This is an experimental pySigma/sigma-cli pipeline file using sigma query postprocessing to convert a sigma rule into Splunk's contentctl yaml format.
Requirements:
- pySigma >= 0.10
This pipeline file can be integrated into your existing Sigma to Splunk conversion process.

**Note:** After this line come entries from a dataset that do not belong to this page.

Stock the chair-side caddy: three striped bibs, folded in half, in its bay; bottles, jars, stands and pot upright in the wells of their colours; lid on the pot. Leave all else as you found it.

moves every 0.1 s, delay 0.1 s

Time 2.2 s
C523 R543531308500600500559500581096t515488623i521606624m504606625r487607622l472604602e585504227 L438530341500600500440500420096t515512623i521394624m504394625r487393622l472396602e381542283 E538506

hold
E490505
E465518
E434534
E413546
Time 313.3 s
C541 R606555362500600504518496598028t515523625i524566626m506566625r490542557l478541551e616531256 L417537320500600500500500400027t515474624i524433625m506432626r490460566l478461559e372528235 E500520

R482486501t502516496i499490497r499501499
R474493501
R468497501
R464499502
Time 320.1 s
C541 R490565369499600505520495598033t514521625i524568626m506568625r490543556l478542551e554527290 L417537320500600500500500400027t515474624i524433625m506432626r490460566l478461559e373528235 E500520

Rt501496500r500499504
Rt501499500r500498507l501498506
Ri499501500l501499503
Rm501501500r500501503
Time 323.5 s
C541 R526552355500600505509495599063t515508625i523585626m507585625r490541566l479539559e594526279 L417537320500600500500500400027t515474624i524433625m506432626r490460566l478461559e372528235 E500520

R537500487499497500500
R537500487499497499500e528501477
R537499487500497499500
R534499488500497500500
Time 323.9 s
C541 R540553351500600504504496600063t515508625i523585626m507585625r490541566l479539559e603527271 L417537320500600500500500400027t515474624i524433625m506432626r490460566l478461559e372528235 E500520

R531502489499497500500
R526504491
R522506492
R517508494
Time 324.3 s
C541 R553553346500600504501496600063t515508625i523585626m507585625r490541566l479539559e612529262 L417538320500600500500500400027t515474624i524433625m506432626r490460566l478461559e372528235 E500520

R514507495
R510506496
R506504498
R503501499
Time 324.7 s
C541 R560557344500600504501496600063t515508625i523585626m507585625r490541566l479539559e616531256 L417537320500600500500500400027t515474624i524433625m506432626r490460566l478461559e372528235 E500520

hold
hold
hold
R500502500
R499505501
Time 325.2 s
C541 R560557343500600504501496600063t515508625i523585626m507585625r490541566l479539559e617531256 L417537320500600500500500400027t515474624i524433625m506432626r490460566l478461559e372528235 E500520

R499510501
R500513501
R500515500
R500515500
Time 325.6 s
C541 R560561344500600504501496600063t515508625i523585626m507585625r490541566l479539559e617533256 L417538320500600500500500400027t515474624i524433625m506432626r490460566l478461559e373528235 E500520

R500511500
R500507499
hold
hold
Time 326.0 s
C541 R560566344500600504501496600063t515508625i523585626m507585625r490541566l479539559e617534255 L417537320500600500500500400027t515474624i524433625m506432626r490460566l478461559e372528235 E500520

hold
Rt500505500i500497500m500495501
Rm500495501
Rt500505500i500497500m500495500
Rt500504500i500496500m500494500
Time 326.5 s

For example heres how it could be used with sigma-cli:
sigma convert -t splunk -p splunk_cim -p path/to/your/pipelines/splunk_contentctl_pipeline.yml -f data_model sigma/rules/windows/process_creation/proc_creation_win_susp_recon.yml
which will output this:
Parsing Sigma rules [####################################] 100%
name: Recon Information for Export with Command Prompt
id: aa2efee7-34dd-446e-8a37-40790a66efd7
version: 1
date: 2021-07-30
author: frack113
data_sources:
- UPDATE
type: UPDATE
status: validation
description: Once established within a system or network, an adversary may use automated techniques for collecting internal data.
kind: UPDATE
search: '| tstats summariesonly=false allow_old_summaries=true fillnull_value="null" count min(_time) as firstTime max(_time) as lastTime from datamodel=Endpoint.Processes where Processes.process_path IN ("*\\tree.com", "*\\WMIC.exe", "*\\doskey.exe", "*\\sc.exe") OR Processes.original_file_name IN ("wmic.exe", "DOSKEY.EXE", "sc.exe") Processes.parent_process IN ("* > %TEMP%\\*", "* > %TMP%\\*") by Processes.process Processes.dest Processes.process_current_directory Processes.process_path Processes.process_integrity_level Processes.original_file_name Processes.parent_process Processes.parent_process_path Processes.parent_process_guid Processes.parent_process_id Processes.process_guid Processes.process_id Processes.user | `drop_dm_object_name(Processes)` | convert timeformat="%Y-%m-%dT%H:%M:%S" ctime(firstTime) | convert timeformat="%Y-%m-%dT%H:%M:%S" ctime(lastTime) '
how_to_implement: UPDATE_HOW_TO_IMPLEMENT
known_false_positives:
- Unknown
references:
- https://github.com/redcanaryco/atomic-red-team/blob/f339e7da7d05f6057fdfcdd3742bfcf365fee2a9/atomics/T1119/T1119.md
tags:
analytic_story:
- UPDATE_STORY_NAME
asset_type: UPDATE asset_type
confidence: UPDATE value between 1-100
impact: UPDATE value between 1-100
message: UPDATE message
mitre_attack_id:
- UPDATE
observable:
- name: UPDATE
type: UPDATE
role:
- UPDATE
product:
- Splunk Enterprise
- Splunk Enterprise Security
- Splunk Cloud
required_fields:
- UPDATE
risk_score: UPDATE (impact * confidence)/100
security_domain: UPDATE
cve:
- UPDATE WITH CVE(S) IF APPLICABLE
tests:
- name: True Positive Test
attack_data:
- data: https://github.com/splunk/contentctl/wiki
sourcetype: UPDATE SOURCETYPE
source: UPDATE SOURCE
From here you can update the necessary fields and add it to your contentctl powered repo.
-
Why a yaml file and not an addition to the splunk plugin?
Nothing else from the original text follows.